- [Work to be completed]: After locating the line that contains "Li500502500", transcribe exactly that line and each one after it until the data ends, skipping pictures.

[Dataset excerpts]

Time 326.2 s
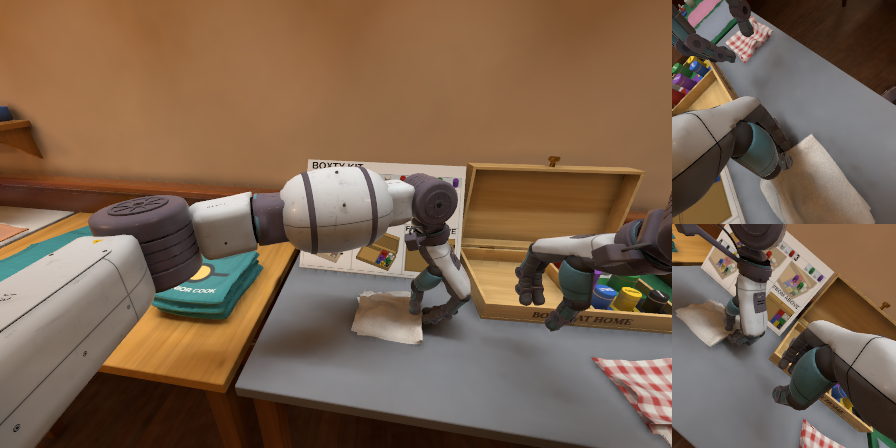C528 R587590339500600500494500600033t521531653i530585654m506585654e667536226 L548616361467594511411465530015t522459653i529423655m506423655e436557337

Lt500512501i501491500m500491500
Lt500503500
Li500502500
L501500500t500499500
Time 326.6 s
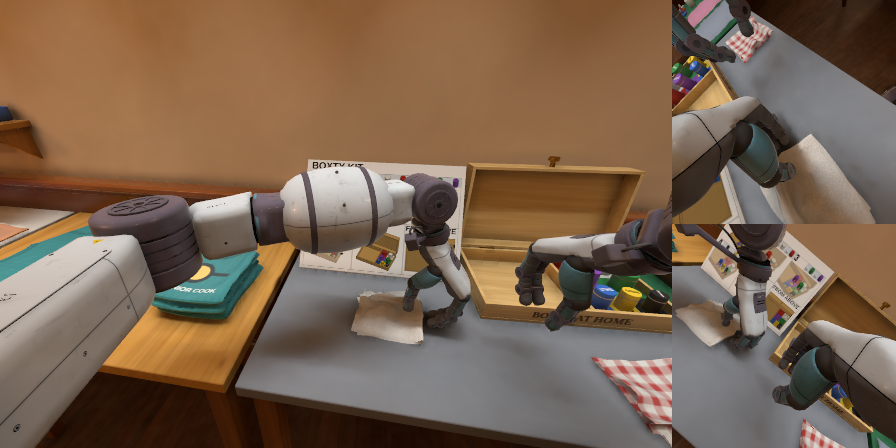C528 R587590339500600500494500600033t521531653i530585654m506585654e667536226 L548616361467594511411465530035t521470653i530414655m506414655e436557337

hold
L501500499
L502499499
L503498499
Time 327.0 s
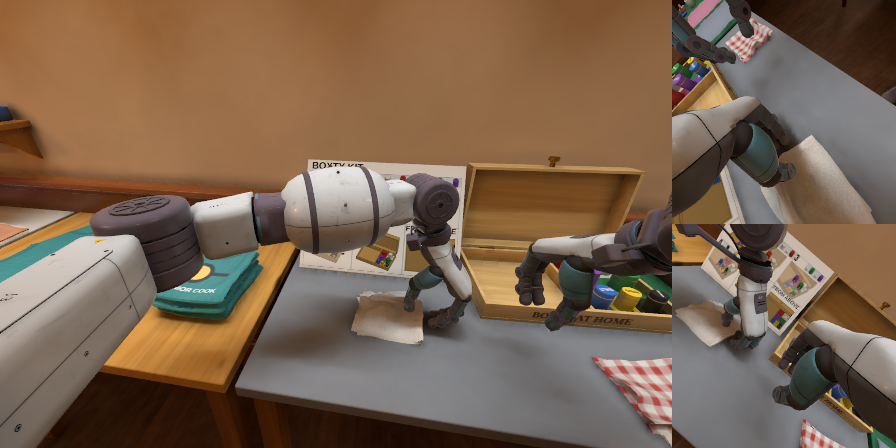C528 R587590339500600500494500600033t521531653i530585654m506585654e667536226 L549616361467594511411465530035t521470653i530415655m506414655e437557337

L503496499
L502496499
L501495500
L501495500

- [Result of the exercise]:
Li500502500
L501500500t500499500
Time 326.6 s
C528 R587590339500600500494500600033t521531653i530585654m506585654e667536226 L548616361467594511411465530035t521470653i530414655m506414655e436557337

hold
L501500499
L502499499
L503498499
Time 327.0 s
C528 R587590339500600500494500600033t521531653i530585654m506585654e667536226 L549616361467594511411465530035t521470653i530415655m506414655e437557337

L503496499
L502496499
L501495500
L501495500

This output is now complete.